Articles

Health & Science

Making Real Food the Standard in American Households

December 17, 2020

Patty James

Chronic disease is breaking the bank, and ultra-processed food is the reason. We must make Real Food the standard within all households in America and around the world.  But this is currently a heavy lift, because of cost, accessibility, and food industry practices of questionable or misleading advertising and availability. 
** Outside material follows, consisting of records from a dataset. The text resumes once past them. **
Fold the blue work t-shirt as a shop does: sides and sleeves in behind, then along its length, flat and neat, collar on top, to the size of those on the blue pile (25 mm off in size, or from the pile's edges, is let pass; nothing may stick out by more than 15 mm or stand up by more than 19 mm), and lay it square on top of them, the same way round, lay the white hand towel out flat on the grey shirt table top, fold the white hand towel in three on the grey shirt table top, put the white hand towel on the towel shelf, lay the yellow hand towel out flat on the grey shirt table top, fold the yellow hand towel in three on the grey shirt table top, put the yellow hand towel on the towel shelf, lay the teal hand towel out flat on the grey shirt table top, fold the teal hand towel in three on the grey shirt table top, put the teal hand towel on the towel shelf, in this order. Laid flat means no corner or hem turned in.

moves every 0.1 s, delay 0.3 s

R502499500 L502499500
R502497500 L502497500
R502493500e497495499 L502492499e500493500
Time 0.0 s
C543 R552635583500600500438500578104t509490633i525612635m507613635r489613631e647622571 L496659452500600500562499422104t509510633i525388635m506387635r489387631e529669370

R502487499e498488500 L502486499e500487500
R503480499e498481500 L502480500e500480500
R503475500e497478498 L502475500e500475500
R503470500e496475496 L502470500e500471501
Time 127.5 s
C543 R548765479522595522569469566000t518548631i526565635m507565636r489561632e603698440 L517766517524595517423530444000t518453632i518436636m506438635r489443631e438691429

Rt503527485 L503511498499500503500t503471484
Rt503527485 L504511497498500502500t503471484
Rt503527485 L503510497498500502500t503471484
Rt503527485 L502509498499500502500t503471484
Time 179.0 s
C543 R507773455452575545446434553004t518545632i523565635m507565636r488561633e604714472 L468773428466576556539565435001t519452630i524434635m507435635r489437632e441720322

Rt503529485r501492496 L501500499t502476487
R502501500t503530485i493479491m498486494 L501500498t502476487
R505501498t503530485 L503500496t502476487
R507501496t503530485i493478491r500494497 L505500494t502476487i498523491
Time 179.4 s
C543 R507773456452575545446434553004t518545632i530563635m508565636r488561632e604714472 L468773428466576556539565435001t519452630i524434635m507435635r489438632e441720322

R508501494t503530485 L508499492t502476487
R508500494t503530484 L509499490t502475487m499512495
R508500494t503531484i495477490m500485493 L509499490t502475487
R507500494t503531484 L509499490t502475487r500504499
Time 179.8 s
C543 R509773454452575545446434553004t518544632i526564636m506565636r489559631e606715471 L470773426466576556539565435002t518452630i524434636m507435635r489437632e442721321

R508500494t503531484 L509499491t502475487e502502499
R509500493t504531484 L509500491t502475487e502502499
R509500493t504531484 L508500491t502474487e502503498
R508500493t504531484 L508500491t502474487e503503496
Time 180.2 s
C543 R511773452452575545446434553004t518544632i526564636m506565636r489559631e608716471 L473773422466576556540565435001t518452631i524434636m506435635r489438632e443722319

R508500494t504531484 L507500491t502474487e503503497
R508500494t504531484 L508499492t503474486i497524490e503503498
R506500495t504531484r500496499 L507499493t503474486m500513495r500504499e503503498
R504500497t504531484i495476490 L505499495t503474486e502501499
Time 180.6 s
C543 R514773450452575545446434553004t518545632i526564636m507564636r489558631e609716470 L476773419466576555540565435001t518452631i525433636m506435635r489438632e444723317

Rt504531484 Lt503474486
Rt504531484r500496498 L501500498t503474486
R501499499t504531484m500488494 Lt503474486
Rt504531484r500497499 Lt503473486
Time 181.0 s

 We at Foogal focus-grouped the question, “Why do people eat junk?”. It turns out that most people think that deciding what to make for dinner and then buying the ingredients is the biggest roadblock. Trying to pick out food based on health and ingredients is impossible, and the inadequacy of our current food label becomes overwhelming. They don’t know how to read the label, and they certainly don’t know how to make food choices based on it. When they enter the supermarket, it’s like walking into the opium den with a cacophony of voices shrieking “buy me”. They fall prey to the wails of the tortilla chips and the soft drinks and the cookies on the endcaps of the aisles.

Foogal was designed to be the answer — a digital platform that ties together the patient-consumer, the doctor-provider, the supermarket, and the insurance company. Your biochemical profile is input into the Foogal platform. This information determines which foods would optimize your health. Foogal then consults a comprehensive food database developed by partner Perfact, to create filters (e.g. no sugar, low salt, low glycemic load, gluten-free) that correspond to your biochemical profile.  Foogal then accesses a database of hundreds of thousands of recipes to find the ones that best fit your biochemical profile. Foogal then orders the groceries to be delivered to your home with the recipe. And most importantly, instead of the grocery store sending you the bill, they charge the insurance company. And the insurance company is happy to pay it, because the cost of the food — even Real Food — is one-tenth the cost of the medications for which they won’t have to pay. 

You get better, the doctor takes the credit, the supermarket sells more high margin perishables, and the insurance company saves money by paying for food instead of medicine. A win-win-win-win.